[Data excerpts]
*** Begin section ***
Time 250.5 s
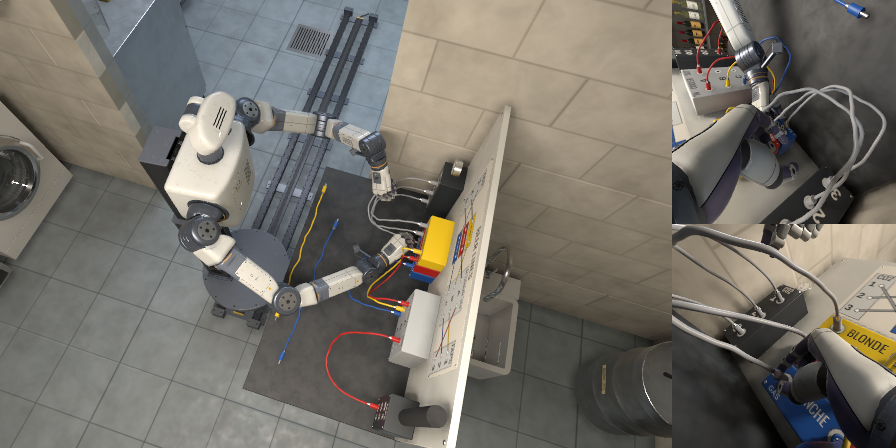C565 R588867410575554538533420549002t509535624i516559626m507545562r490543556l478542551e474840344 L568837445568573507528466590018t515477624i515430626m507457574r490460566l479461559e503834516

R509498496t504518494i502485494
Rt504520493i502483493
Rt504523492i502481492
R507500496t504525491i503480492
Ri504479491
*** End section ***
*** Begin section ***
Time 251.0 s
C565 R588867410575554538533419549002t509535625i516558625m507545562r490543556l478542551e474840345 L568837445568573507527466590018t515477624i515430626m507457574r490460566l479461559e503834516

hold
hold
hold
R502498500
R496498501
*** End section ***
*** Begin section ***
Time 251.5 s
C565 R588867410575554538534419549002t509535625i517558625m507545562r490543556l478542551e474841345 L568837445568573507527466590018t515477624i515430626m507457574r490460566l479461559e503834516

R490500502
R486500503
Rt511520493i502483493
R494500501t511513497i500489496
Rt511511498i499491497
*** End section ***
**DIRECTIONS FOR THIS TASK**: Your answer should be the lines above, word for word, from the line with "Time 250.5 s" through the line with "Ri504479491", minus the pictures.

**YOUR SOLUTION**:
Time 250.5 s
C565 R588867410575554538533420549002t509535624i516559626m507545562r490543556l478542551e474840344 L568837445568573507528466590018t515477624i515430626m507457574r490460566l479461559e503834516

R509498496t504518494i502485494
Rt504520493i502483493
Rt504523492i502481492
R507500496t504525491i503480492
Ri504479491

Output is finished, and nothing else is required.